Different Ways of Seeing and Feeling Valued
But you can guess that her husband can “recall the last time.”
“To my husband it’s the end of the world. He constantly tells me I have something wrong with me for not desiring to have sex. This made me think. So now I am constantly questioning all my motives. This is havoc for me all because of his words. He slandered me that there is something wrong. This has become such a huge stronghold and till today I don’t know the reason. And it’s not past abuse that’s makes me act this way. I started really digging deep, asking why? Why is being intimate with him not a Biggy for me?”
Feeling Valued
And here’s the point she wrote that I want you to consider:
“The truth of the matter, and this is to all men, you stopped making her feel like a woman. Be it in deed, action, or words. Your wife does not feel like a woman, so in short, she will not do or act as a woman should by giving herself to her husband. No matter how much stuff you buy, how many times you clean house, walk the dog, do dishes; it’s all about how she feels next to your side. Does she truly feel like a woman?
“There is no medical reason for this, never mind what experts say. The fact is this and only this. She does not feel like a woman. No woman is attracted to any man who makes her feel like a child or that she is incompetent. Hear me clearly, no woman is attracted, no matter how much stuff you do for her —you can bring her the moon, but if you have lost how to make her feel like a woman again, nothing will work. Try it and see if she will not resume intimacy within a week of changing how you see your wife. I bet you she will. But sadly too many men are too self-centered to attempt this.”
Putting Forth the Effort
I’m not sure if it’s that most of the men who don’t are “too self-centered” or if they just don’t get it. It makes no sense to them, so they don’t even put forth the effort (just like women don’t always put forth effort if they don’t understand its importance).
I think Angie makes a really good point. Most women need to feel valued and important to give of themselves over and over again sexually. They make love in order to feel connected emotionally. If they don’t feel connected emotionally, they eventually lose interest or they get turned off even thinking about giving themselves over to someone they aren’t liking too much (or even at all).
Of course, there are exceptions to this, but generally, I’ve found this is how it goes.
The Other Side
But then Tony, from the U.S., wrote a very valid response —one that needs to be heard, as well:
“Yet the same goes for the man. Let me take what you wrote and put it in his perspective. To my wife it’s no big deal. She constantly tells me I have something wrong with me for wanting to have sex. This made me think. So now I am constantly questioning all my motives. This is havoc for me, all because of her words and inaction. She slandered me that there is something wrong with me, for feeling this way. This has become such a huge stronghold and till today. I don’t know the reason.
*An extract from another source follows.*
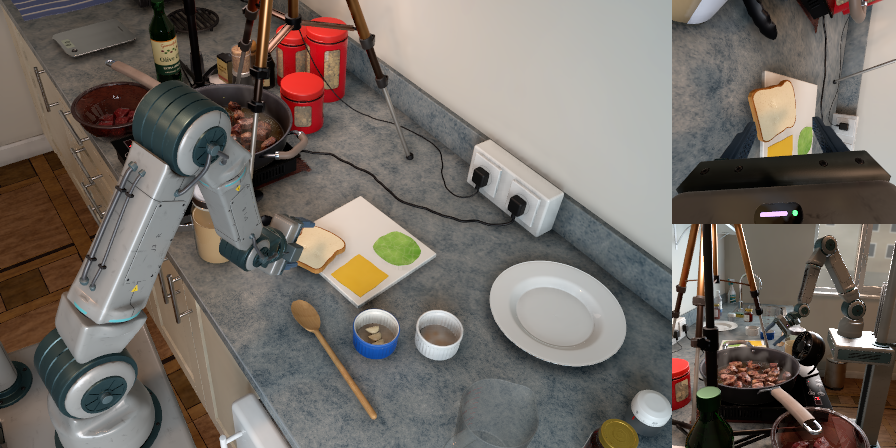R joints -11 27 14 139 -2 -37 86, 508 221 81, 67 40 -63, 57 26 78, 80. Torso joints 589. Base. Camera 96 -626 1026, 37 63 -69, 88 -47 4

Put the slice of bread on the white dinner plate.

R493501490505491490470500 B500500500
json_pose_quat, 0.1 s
“And it’s not past abuse, or porn, or any defect that makes me act this way. I started really digging deep, asking why? Why is being emotionally close with her not a Biggy for me?
“The truth of the matter, and this is to all women, you stopped making him feel like a man. Be it in deed, action, or words. Your husband does not feel like a man, so in short he will not do or act, as a man should, by giving himself emotionally to his wife. No matter how much stuff you buy, how many times you clean house, walk the dog, do dishes, it’s all about how he feels next to your side. Does he truly feel like a man? It goes both ways.”
I agree.
THE Question
So, here’s the question, “Do you make your spouse feel valued?” A marriage can often run off of the good feelings you cause to happen between the two of you. It takes intentionality to help your spouse feel valued and feel like a man or a woman —the person God created you to be.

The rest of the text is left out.